In our sample atypical parkinsonisms showed a significant five fold increased risk to develop side effects during ALC. Demographic and clinical characteristics were not significantly associated with the presence of side effect with the exception, as expected, of the amplitude of motor response that showed a borderline significant negative association at univariate analysis. Considering the different form of atypical parkinsonisms, MSA showed the highest frequency of side effect during the levodopa test (90%); incidence of side effects among PSP and CBD was about double respect to PD patients, even if such a difference was not significant probably due to a lack of power related to the low number of cases.

We have not a clear explanation for the higher frequency of side effects among atypical parkinsonisms. The possible widespread degeneration involving different systems among atypical parkinsonisms or in some extent the higher responsiveness to levodopa could probably play a role, but, to the best of our knowledge, no experimental studies on animal model are available in literature in order to provide evidence that could explain this observation. We are aware that the lack of plasmatic levodopa concentrations during the test could represent a limit in the interpretation of results. Since it has been shown that plasmatic levodopa levels do not correlate with efficacy on motor symptoms[9], it could be hypothesized that neither the occurrence of side effects does. At any rate, a different levodopa pharmacokynetics in atypical parkinsonisms cannot be excluded.

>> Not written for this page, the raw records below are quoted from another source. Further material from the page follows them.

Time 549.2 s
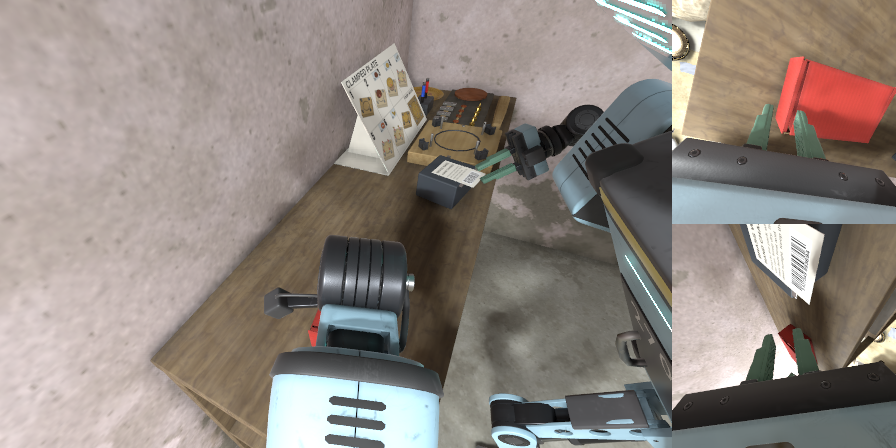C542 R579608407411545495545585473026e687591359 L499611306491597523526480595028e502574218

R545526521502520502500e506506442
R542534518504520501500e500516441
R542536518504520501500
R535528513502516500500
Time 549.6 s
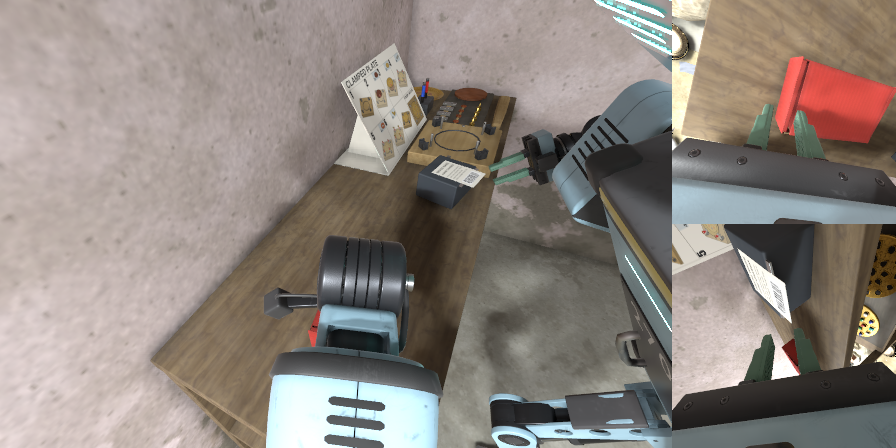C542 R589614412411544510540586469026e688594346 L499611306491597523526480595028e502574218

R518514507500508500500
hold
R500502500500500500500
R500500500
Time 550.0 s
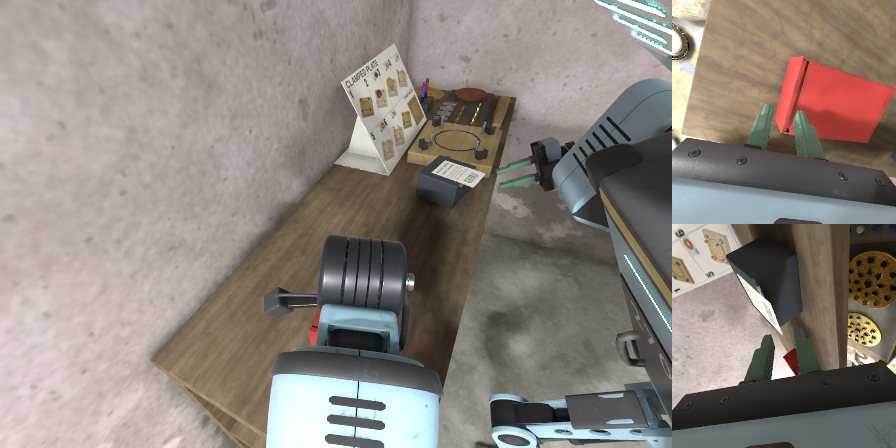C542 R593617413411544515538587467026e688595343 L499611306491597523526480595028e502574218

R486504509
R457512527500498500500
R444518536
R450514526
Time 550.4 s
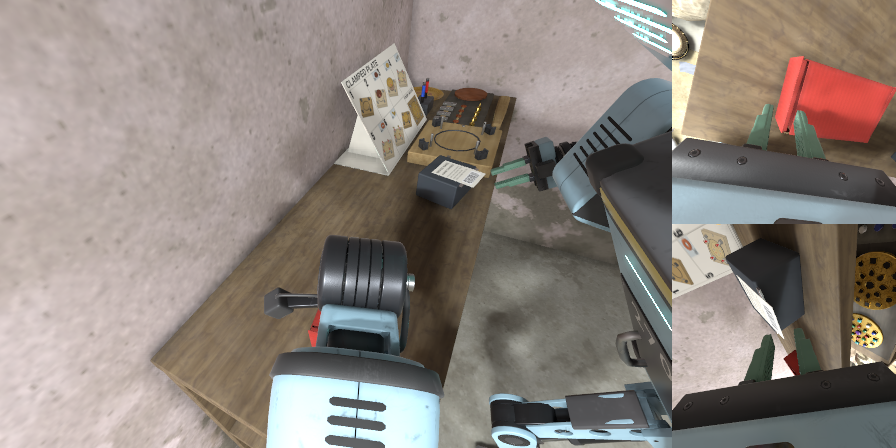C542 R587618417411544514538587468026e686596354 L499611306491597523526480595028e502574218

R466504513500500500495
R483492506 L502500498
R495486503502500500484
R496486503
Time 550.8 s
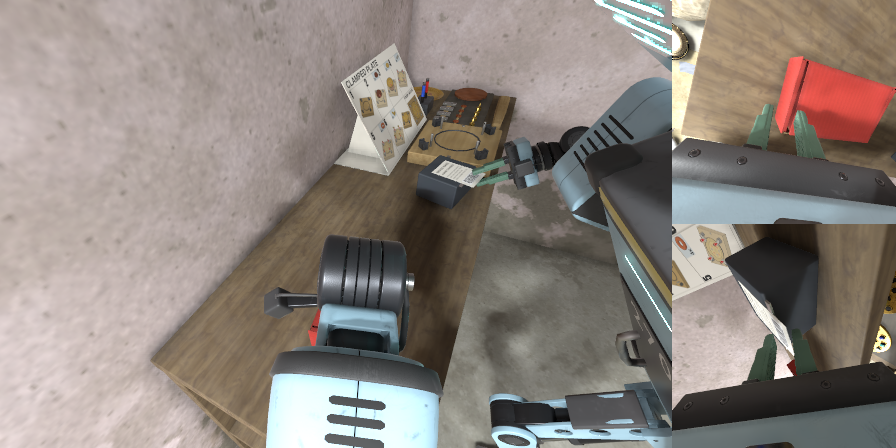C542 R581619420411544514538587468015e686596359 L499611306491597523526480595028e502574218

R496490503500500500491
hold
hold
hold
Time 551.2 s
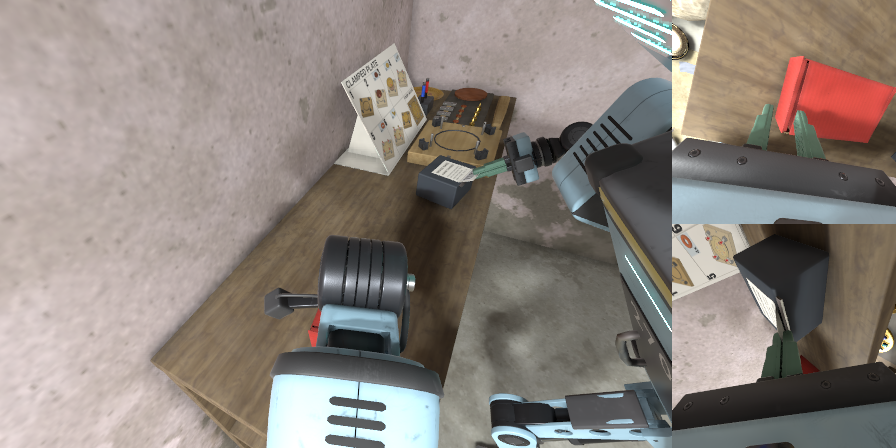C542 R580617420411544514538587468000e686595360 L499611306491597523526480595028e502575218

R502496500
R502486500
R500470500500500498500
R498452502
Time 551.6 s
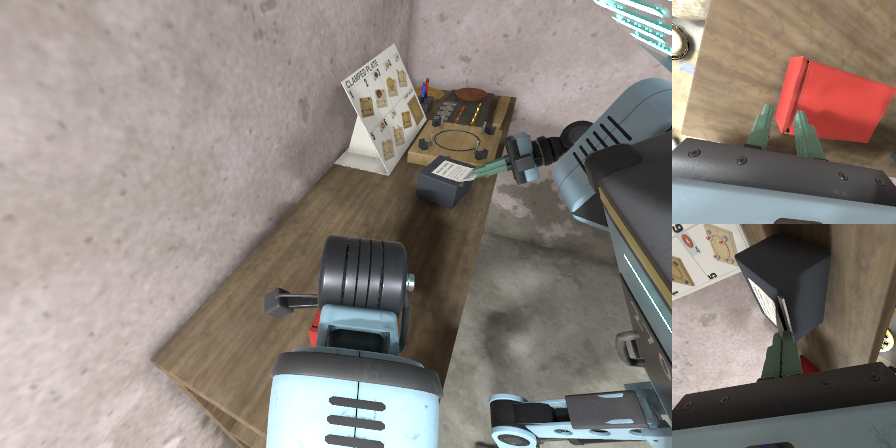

In conclusion, we believe that the more frequent occurrence of side effects during ALC among atypical parkinsonisms observed in our study could represent an useful information in order to better prepare the patient to the test. Indeed, when atypical parkinsonism is suspected, precautions such as a more proper antiemetic pre-treatment or prevention of orthostatic hypotension could be taken, even if the lack of systematic information regarding chronic levodopa assumption did not allow us to assess whether the occurrence of side effects during ALC could predict chronic intolerance to levodopa. Furthermore, our results could represent an additional cue in the differential diagnosis of parkinsonisms. However, the small sample size of the study, mainly related to the low incidence of atypical parkinsonisms in the population, and the lack of a definitive autoptic diagnosis constitute important limits in the interpretation of the results. Future larger and multicenter studies are needed in order to better investigate this hypothesis.